I. How these “AI” models work (more or less)

  1. Ingest training data
    First you need data - lots and lots of data. AI companies are very cagey about the specifics of their models, but they require *petabytes* (thousands of terabytes / millions of gigabytes) to be ingested and stored. Primarily this data is acquired by scraping whatever is freely available on the internet and augmented by private or purchased data stores. This data is then vectorized - strings are turned into numbers - and stored in complicated thousand-dimensional structures.

  2. Supervised training
    Once you have your data, you need humans to train it. An example of training is having humans mark examples and non-examples - think of CAPTCHA questions requiring you to choose squares which contain cats.

    Humans also craft responses to prompts. So you have teams of people creating prompts and responses - for example, for the prompt “What is a cat?”, a person might write “A cat is a four-legged feline that is typically kept as a pet” and that response is vectorized and stored in the LLM as closely related to the input string.

    Once there is enough labeled data and sample responses, you can have the LLM generate a prompt, generate a set of sample responses, and have the human trainer rank or rate those responses. For example, “What do cats eat?” could generate the responses: “Cats are carnivores who eat a variety of foods like rodents, fish, and others”, “Cats are domesticated pets who largely eat dry kibble or wet food”, “Cats eat lasagna”, and “Cats eat soft beds”, to which a human might rate these answers as “excellent”, “good”, “Bad - this is true for a specific fictional cat named Garfield, but not cats in general” and “Awful”.
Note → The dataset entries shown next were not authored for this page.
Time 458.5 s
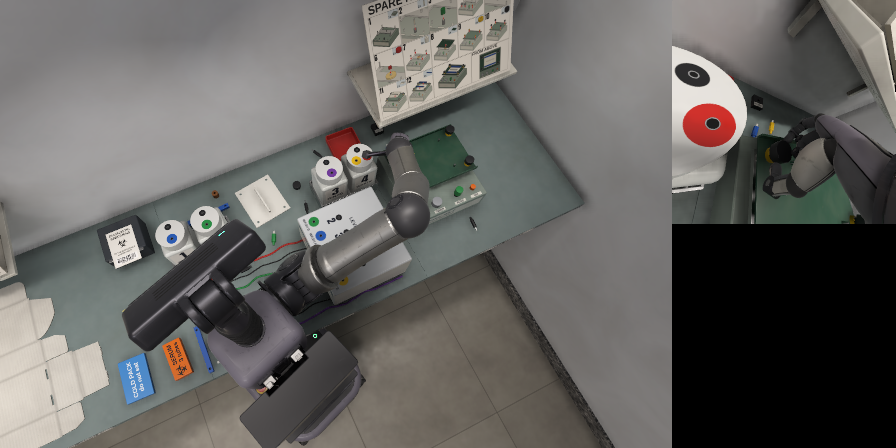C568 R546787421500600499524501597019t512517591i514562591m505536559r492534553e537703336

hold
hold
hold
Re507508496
    On this step, note that the models are reliant on a large number of human trainers and that the model is only improving on “human time”. 
  1. Unsupervised Training
    Once you have enough labeled data, sample responses, and rankings or ratings of those responses, then the fun starts. You can train a reward model that predicts how well a computer-generated response would be scored by a human trainer. Then you have your model sample a prompt, generate a set of responses, then score those responses. Now this is where the magic happens. You’re working on computer time and can do millions and millions of cycles of prompt, response, score, update model - this is the kind of computation that allowed computers to conquer competitive games like Chess and Go!

    Of course, it’s not quite that easy. Unlike those games, there is no objective measure for whether a response is “good”. So you still will want to dip in, assess the results with human evaluators, and re-train areas where the model goes astray or to improve capabilities for specific types of responses. 

But what’s key to note is that at no point is the model “learning” concepts - it’s learning to predict which outputs are likely to go with which inputs. These models are engaging in pattern-matching, not deliberate thought. (for an expanded look at this, see Two Thought Experiments on AI)

II. When are these models useful?

  1. You want natural-language processing, either parsing human-entered input or producing human-readable output. 
    These models are pretty good at parsing input, but are excellent at producing human-like output. This can actually be a danger, because the models produce output that sounds plausible, regardless of its accuracy - more on this later.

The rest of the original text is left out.